Since the emergence of email as the primary form of corporate communication, everyone has complained that there is too much of it. What knowledge workers really mean (unless they’re talking about spam) is that it is too hard to use for the way most people want to communicate: What they seek are conversations, not electronic letters. 
Before email, corporate knowledge workers wrote memos (on paper!) for insiders and letters for outsiders. These forms of communication served the corporate hierarchy of the time. Memos went up and down the chain of command, and letters were formal messages between the company and its vendors and customers. 
Email was originally a reflection of that culture. As corporate culture became less hierarchical, email came to be used more and more for less official communication, effectively replacing conversations that would in the past have required a meeting – or at least a water cooler. But email is an unsatisfying medium for informal, conversational communications, because it was designed for more formal, letter-like statements.

Tweaking the Model

There have been a number of attempts to change the way email operates, usually by changing the email client.
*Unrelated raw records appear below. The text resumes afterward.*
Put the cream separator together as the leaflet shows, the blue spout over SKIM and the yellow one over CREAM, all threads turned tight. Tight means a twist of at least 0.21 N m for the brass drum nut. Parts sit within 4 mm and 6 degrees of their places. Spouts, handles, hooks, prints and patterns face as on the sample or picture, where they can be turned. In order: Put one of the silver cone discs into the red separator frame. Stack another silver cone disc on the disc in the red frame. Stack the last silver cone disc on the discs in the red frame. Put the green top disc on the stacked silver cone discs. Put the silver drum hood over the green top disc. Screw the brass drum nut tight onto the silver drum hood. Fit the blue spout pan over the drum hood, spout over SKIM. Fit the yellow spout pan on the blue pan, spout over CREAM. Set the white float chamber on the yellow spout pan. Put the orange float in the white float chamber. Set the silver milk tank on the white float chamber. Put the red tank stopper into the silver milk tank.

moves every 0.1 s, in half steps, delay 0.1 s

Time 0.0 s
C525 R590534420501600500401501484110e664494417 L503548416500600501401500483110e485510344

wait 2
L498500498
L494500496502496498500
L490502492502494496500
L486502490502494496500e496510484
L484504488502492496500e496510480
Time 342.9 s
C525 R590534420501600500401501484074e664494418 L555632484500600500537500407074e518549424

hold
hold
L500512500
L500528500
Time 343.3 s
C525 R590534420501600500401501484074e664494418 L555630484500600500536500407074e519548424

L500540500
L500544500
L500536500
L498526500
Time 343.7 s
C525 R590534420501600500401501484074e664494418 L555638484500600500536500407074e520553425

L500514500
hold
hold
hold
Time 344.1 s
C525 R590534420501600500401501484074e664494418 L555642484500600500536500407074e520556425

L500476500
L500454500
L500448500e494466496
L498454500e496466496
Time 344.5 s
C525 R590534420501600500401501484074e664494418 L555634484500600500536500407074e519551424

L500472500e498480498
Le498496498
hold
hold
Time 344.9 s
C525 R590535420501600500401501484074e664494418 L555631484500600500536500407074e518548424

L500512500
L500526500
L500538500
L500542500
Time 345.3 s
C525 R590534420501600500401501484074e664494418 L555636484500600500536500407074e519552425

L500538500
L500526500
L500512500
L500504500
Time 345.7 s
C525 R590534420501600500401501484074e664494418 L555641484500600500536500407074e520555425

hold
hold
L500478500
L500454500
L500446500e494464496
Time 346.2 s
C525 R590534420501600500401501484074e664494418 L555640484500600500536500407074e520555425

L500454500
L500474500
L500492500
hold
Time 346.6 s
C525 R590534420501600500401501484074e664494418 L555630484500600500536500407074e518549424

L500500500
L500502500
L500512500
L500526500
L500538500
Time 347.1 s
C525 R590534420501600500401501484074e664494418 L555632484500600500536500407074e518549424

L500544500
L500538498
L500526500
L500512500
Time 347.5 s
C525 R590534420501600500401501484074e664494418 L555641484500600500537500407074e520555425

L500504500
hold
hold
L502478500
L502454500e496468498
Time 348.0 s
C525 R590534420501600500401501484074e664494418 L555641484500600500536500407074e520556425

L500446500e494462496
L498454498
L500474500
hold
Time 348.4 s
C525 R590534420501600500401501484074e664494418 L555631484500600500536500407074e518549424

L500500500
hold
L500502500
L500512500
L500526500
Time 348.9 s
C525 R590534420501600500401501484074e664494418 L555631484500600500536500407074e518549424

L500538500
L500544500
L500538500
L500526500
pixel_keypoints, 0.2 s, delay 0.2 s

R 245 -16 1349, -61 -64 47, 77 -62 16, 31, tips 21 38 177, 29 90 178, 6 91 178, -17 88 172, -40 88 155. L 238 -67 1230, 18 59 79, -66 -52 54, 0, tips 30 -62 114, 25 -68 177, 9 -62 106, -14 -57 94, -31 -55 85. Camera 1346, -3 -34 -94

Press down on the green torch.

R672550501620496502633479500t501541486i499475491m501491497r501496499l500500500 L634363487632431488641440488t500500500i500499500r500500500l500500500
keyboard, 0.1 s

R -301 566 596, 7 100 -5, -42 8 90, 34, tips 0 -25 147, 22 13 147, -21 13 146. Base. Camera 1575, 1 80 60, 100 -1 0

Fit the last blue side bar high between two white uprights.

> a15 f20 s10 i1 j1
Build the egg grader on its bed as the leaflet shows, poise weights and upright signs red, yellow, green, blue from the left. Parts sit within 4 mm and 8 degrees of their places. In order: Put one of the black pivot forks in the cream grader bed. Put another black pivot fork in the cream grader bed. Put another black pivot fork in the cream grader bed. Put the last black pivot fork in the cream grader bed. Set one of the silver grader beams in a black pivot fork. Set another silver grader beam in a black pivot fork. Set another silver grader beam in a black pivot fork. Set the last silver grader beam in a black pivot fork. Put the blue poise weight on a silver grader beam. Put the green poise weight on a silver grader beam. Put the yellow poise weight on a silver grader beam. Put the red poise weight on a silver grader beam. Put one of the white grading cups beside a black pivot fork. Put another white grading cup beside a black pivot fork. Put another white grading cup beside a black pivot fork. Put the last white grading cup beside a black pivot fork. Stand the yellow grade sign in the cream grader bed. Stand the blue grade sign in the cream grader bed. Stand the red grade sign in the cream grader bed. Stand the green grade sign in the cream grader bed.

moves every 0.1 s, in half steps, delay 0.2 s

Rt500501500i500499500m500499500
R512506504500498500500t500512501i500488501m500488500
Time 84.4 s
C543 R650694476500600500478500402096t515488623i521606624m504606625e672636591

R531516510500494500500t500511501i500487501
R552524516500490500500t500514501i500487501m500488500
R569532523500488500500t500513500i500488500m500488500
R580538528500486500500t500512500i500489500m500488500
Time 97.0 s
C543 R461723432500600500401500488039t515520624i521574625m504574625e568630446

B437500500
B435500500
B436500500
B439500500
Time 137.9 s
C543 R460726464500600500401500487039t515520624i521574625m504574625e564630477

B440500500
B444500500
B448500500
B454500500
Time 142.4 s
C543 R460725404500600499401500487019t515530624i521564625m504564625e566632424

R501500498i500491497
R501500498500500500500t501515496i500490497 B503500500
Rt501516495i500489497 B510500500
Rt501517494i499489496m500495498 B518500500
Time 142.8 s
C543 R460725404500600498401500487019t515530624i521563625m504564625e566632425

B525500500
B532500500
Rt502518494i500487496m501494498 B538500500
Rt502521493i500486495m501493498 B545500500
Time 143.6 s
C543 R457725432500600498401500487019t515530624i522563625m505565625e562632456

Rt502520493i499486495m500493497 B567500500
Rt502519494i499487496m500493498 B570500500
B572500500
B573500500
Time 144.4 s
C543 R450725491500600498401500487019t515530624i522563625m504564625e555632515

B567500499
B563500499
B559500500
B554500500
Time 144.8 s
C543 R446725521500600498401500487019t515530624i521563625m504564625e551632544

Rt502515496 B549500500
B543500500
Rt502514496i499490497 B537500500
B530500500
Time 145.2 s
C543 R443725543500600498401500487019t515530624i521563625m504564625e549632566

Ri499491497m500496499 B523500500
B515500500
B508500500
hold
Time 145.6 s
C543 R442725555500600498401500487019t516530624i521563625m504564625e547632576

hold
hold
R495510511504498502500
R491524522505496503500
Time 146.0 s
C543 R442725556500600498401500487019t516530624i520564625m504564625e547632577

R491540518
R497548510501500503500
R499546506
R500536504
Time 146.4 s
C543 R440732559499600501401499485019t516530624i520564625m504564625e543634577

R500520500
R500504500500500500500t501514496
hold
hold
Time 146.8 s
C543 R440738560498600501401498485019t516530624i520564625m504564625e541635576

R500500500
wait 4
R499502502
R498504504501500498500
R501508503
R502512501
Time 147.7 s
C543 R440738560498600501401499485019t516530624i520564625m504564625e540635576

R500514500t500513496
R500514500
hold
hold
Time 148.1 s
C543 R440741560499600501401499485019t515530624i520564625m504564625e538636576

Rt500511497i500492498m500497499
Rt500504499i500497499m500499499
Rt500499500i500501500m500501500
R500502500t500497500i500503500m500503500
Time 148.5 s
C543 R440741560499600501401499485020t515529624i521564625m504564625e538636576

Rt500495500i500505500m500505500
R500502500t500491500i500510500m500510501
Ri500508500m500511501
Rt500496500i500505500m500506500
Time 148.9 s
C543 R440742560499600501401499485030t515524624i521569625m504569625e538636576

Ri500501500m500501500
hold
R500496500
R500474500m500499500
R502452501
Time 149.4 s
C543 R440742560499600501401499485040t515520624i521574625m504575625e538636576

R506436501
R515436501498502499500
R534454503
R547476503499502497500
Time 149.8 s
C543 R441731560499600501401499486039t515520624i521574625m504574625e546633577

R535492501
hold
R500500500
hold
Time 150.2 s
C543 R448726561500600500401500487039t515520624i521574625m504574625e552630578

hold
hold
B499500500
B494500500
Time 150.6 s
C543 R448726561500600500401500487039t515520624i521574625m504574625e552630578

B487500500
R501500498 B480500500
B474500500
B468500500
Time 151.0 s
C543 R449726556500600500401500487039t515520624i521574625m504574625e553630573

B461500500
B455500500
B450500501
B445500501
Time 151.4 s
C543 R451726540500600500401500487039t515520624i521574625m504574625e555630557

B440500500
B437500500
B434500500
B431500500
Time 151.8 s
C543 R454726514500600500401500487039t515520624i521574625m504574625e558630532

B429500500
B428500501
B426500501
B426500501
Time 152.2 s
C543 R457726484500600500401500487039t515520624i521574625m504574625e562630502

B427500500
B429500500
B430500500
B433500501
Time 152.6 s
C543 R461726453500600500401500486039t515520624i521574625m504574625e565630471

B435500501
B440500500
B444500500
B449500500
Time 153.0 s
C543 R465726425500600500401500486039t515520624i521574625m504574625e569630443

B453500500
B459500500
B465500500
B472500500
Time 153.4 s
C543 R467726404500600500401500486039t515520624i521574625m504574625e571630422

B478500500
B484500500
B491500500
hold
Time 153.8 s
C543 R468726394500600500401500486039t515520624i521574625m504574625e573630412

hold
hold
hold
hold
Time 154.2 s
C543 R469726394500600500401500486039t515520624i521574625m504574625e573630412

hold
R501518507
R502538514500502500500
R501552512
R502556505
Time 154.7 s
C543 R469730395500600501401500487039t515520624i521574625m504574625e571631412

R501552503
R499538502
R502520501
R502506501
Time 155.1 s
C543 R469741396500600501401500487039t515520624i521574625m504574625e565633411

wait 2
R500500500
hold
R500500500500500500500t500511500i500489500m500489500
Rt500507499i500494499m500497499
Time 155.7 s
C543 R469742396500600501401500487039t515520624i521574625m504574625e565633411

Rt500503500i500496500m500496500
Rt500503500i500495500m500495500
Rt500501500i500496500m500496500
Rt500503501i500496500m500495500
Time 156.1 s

Google tried valiantly by linking emails into conversations, a method since adopted by just about all email clients. Alas, it still didn’t change the basic way that email handles communications – with signatures and headers and all of the proper parts of a letter. 
More recently, IBM has come up with a way of taking an email chain, stripping it of the parts that don’t matter in a conversation, and presenting it more conversationally. That may be fine if you are an IBM Verse user, not so much if you use any other email client.